Wednesday, February 08, 2023

We can't let myths take over

In October 2022, in an article in the Atlantic which skewered the hypocrisy of Trump-enamored evangelical Christians, David French wrote:

A partisan mindset is a dangerous thing. It can make you keenly aware of every unfair critique from the other side and oblivious to your own side’s misdeeds. I was indignant about attacks against Romney, for example, while brushing off years of birther conspiracies against President Barack Obama as “fringe” or “irrelevant.”

Then, of course, Republicans nominated Trump, the birther in chief, and the scales fell from my partisan eyes.

French is a former staff writer for the National Review. That is, he's a conservative guy. He hold views on abortion that privilege a zygote over a living, breathing adult potential mother. But he's also a morally serious member of the never-Trump center right who will argue that the contemporary Republican Party is a danger to majoritarian democracy. He knows his Christian comrades on the right and I find his explorations of that world thoughtful.

This excellent background has now earned French an opinion writing slot at the New York Times. I will read him with some interest, especially if his new digs don't cut him off from the grassroots Republican evangelicals I find so inexplicable. He seems genuinely interested in overcoming partisan strife.

But his introductory column includes a casual affirmation of a right-wing myth that no serious commentator should be peddling. He writes of "the riots of summer 2020" in reference to the Black Lives Matter protests over the police murder of George Floyd -- and of so many other victims. 

The notion that the protests of that summer were somehow widespread eruptions of deliberate mob violence -- on a par with Trump supporters' attack on Constitutional process on January 6 -- is propagandistic nonsense.  

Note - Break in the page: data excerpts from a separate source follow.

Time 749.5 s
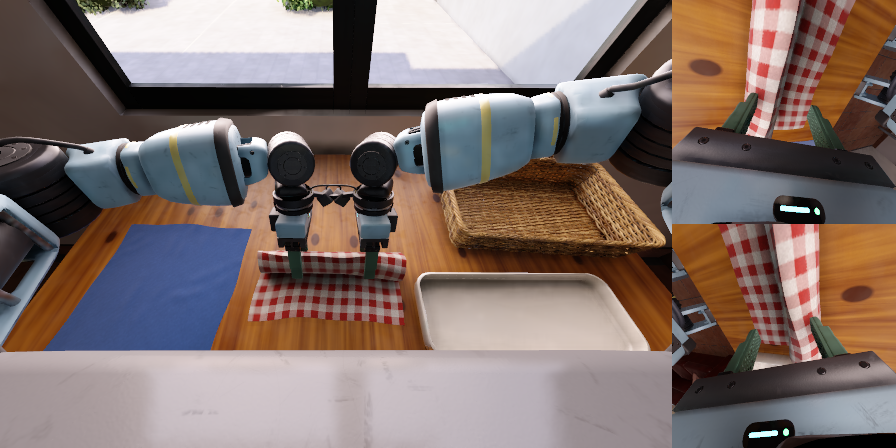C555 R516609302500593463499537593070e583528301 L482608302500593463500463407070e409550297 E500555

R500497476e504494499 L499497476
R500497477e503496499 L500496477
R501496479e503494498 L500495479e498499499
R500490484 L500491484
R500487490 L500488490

93% of Black Lives Matter Protests Have Been Peaceful, New Report Finds

The Armed Conflict Location & Event Data Project (ACLED) analyzed more than 7,750 Black Lives Matter demonstrations in all 50 states and Washington D.C. that took place in the wake of George Floyd’s death between May 26 and August 22.

Their report states that more than 2,400 locations reported peaceful protests, while fewer than 220 reported “violent demonstrations.” The authors define violent demonstrations as including “acts targeting other individuals, property, businesses, other rioting groups or armed actors.” Their definition includes anything from “fighting back against police” to vandalism, property destruction looting, road-blocking using barricades, burning tires or other materials. In cities where protests did turn violent—these demonstrations are “largely confined to specific blocks,” the report says.

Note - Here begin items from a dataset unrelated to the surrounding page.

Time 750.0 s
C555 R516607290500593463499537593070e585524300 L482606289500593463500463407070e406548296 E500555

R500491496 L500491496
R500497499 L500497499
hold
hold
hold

Sure -- there were a few locations where protests turned into violent chaos -- Portland and Kenosha come to mind. But mostly folks marched and demonstrated peacefully in cities and towns across the country. Getting the rage and grief out in the open threatened some people but engaged millions of others carefully and thoughtfully.

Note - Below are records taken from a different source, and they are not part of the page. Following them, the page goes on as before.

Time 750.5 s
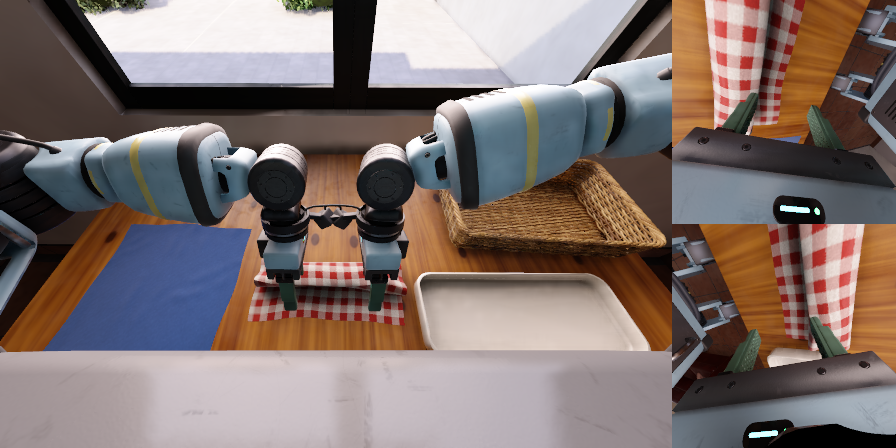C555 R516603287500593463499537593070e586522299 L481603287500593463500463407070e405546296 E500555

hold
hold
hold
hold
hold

This small, mostly white, gathering on Martha's Vineyard was probably quite typical.
In the same issue where Mr. French's new column appeared, the paper is still following up on the New York's Civilian Complaint Review Board's report on the 750 complaints against the police that came out of the 2020 protests. Even this quite toothless body reckoned that, in some instances, police had used pepper spray indiscriminately and beaten protesters with batons while covering up their identifying badges. The Police Union is predictably wroth that any blame for violent episodes might be placed on the cops. I'm sure protesting New Yorkers think the report is a whitewash.

It's hard to credit writers who casually repeat partisan myths. We all have to be conscious of our partisan blinders.